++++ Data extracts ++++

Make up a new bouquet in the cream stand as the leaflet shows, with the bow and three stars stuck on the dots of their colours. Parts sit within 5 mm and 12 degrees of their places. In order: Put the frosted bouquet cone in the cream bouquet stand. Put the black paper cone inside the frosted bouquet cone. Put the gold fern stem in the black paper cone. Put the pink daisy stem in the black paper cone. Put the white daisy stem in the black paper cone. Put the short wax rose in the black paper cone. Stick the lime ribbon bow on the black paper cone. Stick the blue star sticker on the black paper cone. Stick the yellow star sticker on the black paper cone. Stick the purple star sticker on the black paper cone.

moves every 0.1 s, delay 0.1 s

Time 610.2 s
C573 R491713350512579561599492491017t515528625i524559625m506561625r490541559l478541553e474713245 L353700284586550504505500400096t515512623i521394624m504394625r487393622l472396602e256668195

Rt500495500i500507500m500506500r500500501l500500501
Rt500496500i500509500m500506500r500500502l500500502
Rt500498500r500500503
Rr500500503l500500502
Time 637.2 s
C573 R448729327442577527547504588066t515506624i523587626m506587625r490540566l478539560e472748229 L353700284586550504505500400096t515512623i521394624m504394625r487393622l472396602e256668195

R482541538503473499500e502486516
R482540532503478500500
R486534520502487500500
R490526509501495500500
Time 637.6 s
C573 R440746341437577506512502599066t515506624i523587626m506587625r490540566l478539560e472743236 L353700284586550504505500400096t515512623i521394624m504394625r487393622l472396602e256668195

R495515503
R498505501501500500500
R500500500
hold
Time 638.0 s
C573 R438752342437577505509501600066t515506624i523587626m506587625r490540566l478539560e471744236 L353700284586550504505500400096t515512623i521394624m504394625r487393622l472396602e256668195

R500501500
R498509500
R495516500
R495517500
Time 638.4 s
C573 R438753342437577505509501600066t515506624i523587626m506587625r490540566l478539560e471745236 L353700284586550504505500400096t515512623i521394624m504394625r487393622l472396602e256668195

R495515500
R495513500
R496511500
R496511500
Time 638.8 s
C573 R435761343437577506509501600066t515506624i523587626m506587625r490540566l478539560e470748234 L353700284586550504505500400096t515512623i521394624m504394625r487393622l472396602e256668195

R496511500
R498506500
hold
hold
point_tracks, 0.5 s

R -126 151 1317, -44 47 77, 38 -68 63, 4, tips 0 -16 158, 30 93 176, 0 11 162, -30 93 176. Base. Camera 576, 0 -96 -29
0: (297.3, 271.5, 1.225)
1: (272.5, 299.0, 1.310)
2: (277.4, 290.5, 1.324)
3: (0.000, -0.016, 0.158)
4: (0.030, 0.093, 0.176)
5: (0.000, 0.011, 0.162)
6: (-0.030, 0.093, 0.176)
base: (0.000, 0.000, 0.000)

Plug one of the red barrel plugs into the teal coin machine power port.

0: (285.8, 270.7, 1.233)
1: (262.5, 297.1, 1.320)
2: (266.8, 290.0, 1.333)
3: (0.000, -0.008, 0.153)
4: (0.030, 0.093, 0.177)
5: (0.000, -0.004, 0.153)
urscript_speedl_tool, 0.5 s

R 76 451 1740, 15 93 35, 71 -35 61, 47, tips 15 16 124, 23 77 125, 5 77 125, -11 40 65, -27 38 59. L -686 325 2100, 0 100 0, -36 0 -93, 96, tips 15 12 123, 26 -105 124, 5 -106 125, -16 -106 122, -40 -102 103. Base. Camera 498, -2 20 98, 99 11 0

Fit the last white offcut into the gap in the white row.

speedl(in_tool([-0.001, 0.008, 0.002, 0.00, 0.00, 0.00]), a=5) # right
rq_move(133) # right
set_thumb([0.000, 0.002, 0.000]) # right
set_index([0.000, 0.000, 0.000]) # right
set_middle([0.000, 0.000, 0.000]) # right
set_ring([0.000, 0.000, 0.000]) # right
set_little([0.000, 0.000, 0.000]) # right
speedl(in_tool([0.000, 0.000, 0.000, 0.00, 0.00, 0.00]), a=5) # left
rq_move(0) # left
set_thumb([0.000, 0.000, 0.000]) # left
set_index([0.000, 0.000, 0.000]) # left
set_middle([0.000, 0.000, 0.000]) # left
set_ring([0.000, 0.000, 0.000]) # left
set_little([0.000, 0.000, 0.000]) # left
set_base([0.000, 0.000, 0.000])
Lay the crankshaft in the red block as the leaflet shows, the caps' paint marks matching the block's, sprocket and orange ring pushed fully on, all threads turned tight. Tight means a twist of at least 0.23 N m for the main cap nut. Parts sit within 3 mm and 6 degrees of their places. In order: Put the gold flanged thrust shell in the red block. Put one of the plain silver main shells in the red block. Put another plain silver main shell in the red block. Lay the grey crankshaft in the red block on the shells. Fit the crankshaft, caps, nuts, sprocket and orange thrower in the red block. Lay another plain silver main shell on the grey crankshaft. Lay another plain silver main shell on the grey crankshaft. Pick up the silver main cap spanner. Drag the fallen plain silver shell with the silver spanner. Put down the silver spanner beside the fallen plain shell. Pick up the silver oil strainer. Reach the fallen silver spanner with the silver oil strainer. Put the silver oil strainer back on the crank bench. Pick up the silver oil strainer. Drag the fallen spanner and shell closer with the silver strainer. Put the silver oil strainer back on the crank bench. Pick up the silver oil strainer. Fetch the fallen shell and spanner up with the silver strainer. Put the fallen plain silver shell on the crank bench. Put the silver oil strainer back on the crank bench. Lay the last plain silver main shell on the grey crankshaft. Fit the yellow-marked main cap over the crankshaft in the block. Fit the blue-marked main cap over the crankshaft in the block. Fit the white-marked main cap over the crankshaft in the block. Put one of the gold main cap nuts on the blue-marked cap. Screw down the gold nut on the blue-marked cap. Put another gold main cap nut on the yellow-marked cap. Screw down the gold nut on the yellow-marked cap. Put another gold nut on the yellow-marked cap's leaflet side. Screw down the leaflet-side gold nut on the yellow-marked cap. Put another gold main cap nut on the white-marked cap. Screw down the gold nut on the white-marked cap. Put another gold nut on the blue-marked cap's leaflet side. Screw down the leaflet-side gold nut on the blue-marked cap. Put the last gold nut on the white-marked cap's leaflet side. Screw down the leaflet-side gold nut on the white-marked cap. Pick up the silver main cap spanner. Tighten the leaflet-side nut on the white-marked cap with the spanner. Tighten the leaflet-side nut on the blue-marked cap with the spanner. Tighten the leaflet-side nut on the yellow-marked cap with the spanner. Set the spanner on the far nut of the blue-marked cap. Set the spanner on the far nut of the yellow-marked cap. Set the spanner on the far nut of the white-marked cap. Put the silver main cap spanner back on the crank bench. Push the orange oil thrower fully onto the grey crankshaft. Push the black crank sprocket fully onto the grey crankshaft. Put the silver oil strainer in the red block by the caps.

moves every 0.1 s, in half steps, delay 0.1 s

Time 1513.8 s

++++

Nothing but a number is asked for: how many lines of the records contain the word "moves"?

2